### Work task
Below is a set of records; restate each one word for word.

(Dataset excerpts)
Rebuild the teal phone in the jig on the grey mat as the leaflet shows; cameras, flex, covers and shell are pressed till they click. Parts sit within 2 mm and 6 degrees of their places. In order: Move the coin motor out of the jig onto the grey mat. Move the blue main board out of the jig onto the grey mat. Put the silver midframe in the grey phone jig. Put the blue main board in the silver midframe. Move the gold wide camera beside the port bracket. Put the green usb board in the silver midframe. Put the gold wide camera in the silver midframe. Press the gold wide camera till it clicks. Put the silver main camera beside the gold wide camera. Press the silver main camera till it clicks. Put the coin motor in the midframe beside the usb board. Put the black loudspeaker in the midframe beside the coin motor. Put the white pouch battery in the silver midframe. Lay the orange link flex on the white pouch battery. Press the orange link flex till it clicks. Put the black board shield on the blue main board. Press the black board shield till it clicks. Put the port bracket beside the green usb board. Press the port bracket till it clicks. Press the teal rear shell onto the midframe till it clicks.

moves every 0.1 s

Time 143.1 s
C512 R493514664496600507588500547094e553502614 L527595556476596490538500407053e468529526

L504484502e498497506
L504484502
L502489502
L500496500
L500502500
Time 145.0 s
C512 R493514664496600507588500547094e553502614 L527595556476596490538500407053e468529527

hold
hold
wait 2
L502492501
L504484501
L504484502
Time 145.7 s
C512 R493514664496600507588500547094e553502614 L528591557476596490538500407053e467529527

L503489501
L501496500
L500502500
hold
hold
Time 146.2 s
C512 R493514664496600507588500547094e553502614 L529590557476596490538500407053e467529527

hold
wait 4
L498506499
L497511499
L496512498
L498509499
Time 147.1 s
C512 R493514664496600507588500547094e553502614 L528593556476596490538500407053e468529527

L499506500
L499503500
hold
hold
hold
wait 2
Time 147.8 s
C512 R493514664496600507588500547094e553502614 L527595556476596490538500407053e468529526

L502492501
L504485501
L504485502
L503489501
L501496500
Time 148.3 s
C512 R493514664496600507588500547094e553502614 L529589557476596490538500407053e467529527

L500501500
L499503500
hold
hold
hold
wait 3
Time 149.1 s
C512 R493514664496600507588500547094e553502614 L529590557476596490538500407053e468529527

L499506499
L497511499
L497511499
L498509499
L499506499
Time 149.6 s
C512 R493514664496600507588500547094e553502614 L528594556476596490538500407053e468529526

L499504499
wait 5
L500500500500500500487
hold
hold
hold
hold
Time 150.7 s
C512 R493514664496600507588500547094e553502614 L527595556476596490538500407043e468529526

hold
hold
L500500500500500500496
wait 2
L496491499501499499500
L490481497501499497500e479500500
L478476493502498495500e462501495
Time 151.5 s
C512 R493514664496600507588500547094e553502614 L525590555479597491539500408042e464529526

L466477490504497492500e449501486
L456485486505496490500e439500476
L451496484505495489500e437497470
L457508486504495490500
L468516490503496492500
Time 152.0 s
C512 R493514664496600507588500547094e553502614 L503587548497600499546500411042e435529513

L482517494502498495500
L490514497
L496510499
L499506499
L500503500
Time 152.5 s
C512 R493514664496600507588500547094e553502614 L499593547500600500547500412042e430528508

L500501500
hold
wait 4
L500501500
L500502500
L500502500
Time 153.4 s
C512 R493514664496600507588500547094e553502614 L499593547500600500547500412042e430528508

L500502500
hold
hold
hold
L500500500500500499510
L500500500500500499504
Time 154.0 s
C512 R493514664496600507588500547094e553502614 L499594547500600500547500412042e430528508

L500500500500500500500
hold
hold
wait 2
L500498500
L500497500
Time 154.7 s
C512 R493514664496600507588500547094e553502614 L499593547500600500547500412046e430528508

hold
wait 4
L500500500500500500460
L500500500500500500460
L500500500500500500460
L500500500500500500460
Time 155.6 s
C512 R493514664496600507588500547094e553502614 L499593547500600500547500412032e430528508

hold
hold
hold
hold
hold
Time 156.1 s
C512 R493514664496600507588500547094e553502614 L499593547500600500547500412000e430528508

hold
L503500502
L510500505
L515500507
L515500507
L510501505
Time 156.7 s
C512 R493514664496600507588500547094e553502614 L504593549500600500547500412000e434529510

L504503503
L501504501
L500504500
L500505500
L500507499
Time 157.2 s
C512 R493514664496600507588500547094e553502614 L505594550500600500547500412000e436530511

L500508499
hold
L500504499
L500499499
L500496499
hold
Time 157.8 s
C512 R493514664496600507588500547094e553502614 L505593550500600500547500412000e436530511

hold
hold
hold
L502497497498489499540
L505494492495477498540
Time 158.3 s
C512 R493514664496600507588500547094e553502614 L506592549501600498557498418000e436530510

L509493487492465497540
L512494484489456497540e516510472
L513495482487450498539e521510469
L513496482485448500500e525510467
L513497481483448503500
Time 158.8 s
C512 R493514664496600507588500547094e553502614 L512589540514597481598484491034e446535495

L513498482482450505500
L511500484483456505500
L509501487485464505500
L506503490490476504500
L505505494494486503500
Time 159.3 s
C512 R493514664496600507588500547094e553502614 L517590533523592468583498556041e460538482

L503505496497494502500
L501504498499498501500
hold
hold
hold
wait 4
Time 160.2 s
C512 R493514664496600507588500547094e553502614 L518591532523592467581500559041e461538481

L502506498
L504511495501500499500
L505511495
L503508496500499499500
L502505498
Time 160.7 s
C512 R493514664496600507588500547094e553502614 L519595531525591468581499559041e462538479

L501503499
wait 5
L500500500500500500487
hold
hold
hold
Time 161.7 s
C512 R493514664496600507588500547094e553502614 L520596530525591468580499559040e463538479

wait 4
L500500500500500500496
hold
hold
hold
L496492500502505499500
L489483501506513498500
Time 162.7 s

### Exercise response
Rebuild the teal phone in the jig on the grey mat as the leaflet shows; cameras, flex, covers and shell are pressed till they click. Parts sit within 2 mm and 6 degrees of their places. In order: Move the coin motor out of the jig onto the grey mat. Move the blue main board out of the jig onto the grey mat. Put the silver midframe in the grey phone jig. Put the blue main board in the silver midframe. Move the gold wide camera beside the port bracket. Put the green usb board in the silver midframe. Put the gold wide camera in the silver midframe. Press the gold wide camera till it clicks. Put the silver main camera beside the gold wide camera. Press the silver main camera till it clicks. Put the coin motor in the midframe beside the usb board. Put the black loudspeaker in the midframe beside the coin motor. Put the white pouch battery in the silver midframe. Lay the orange link flex on the white pouch battery. Press the orange link flex till it clicks. Put the black board shield on the blue main board. Press the black board shield till it clicks. Put the port bracket beside the green usb board. Press the port bracket till it clicks. Press the teal rear shell onto the midframe till it clicks.

moves every 0.1 s

Time 143.1 s
C512 R493514664496600507588500547094e553502614 L527595556476596490538500407053e468529526

L504484502e498497506
L504484502
L502489502
L500496500
L500502500
Time 145.0 s
C512 R493514664496600507588500547094e553502614 L527595556476596490538500407053e468529527

hold
hold
wait 2
L502492501
L504484501
L504484502
Time 145.7 s
C512 R493514664496600507588500547094e553502614 L528591557476596490538500407053e467529527

L503489501
L501496500
L500502500
hold
hold
Time 146.2 s
C512 R493514664496600507588500547094e553502614 L529590557476596490538500407053e467529527

hold
wait 4
L498506499
L497511499
L496512498
L498509499
Time 147.1 s
C512 R493514664496600507588500547094e553502614 L528593556476596490538500407053e468529527

L499506500
L499503500
hold
hold
hold
wait 2
Time 147.8 s
C512 R493514664496600507588500547094e553502614 L527595556476596490538500407053e468529526

L502492501
L504485501
L504485502
L503489501
L501496500
Time 148.3 s
C512 R493514664496600507588500547094e553502614 L529589557476596490538500407053e467529527

L500501500
L499503500
hold
hold
hold
wait 3
Time 149.1 s
C512 R493514664496600507588500547094e553502614 L529590557476596490538500407053e468529527

L499506499
L497511499
L497511499
L498509499
L499506499
Time 149.6 s
C512 R493514664496600507588500547094e553502614 L528594556476596490538500407053e468529526

L499504499
wait 5
L500500500500500500487
hold
hold
hold
hold
Time 150.7 s
C512 R493514664496600507588500547094e553502614 L527595556476596490538500407043e468529526

hold
hold
L500500500500500500496
wait 2
L496491499501499499500
L490481497501499497500e479500500
L478476493502498495500e462501495
Time 151.5 s
C512 R493514664496600507588500547094e553502614 L525590555479597491539500408042e464529526

L466477490504497492500e449501486
L456485486505496490500e439500476
L451496484505495489500e437497470
L457508486504495490500
L468516490503496492500
Time 152.0 s
C512 R493514664496600507588500547094e553502614 L503587548497600499546500411042e435529513

L482517494502498495500
L490514497
L496510499
L499506499
L500503500
Time 152.5 s
C512 R493514664496600507588500547094e553502614 L499593547500600500547500412042e430528508

L500501500
hold
wait 4
L500501500
L500502500
L500502500
Time 153.4 s
C512 R493514664496600507588500547094e553502614 L499593547500600500547500412042e430528508

L500502500
hold
hold
hold
L500500500500500499510
L500500500500500499504
Time 154.0 s
C512 R493514664496600507588500547094e553502614 L499594547500600500547500412042e430528508

L500500500500500500500
hold
hold
wait 2
L500498500
L500497500
Time 154.7 s
C512 R493514664496600507588500547094e553502614 L499593547500600500547500412046e430528508

hold
wait 4
L500500500500500500460
L500500500500500500460
L500500500500500500460
L500500500500500500460
Time 155.6 s
C512 R493514664496600507588500547094e553502614 L499593547500600500547500412032e430528508

hold
hold
hold
hold
hold
Time 156.1 s
C512 R493514664496600507588500547094e553502614 L499593547500600500547500412000e430528508

hold
L503500502
L510500505
L515500507
L515500507
L510501505
Time 156.7 s
C512 R493514664496600507588500547094e553502614 L504593549500600500547500412000e434529510

L504503503
L501504501
L500504500
L500505500
L500507499
Time 157.2 s
C512 R493514664496600507588500547094e553502614 L505594550500600500547500412000e436530511

L500508499
hold
L500504499
L500499499
L500496499
hold
Time 157.8 s
C512 R493514664496600507588500547094e553502614 L505593550500600500547500412000e436530511

hold
hold
hold
L502497497498489499540
L505494492495477498540
Time 158.3 s
C512 R493514664496600507588500547094e553502614 L506592549501600498557498418000e436530510

L509493487492465497540
L512494484489456497540e516510472
L513495482487450498539e521510469
L513496482485448500500e525510467
L513497481483448503500
Time 158.8 s
C512 R493514664496600507588500547094e553502614 L512589540514597481598484491034e446535495

L513498482482450505500
L511500484483456505500
L509501487485464505500
L506503490490476504500
L505505494494486503500
Time 159.3 s
C512 R493514664496600507588500547094e553502614 L517590533523592468583498556041e460538482

L503505496497494502500
L501504498499498501500
hold
hold
hold
wait 4
Time 160.2 s
C512 R493514664496600507588500547094e553502614 L518591532523592467581500559041e461538481

L502506498
L504511495501500499500
L505511495
L503508496500499499500
L502505498
Time 160.7 s
C512 R493514664496600507588500547094e553502614 L519595531525591468581499559041e462538479

L501503499
wait 5
L500500500500500500487
hold
hold
hold
Time 161.7 s
C512 R493514664496600507588500547094e553502614 L520596530525591468580499559040e463538479

wait 4
L500500500500500500496
hold
hold
hold
L496492500502505499500
L489483501506513498500
Time 162.7 s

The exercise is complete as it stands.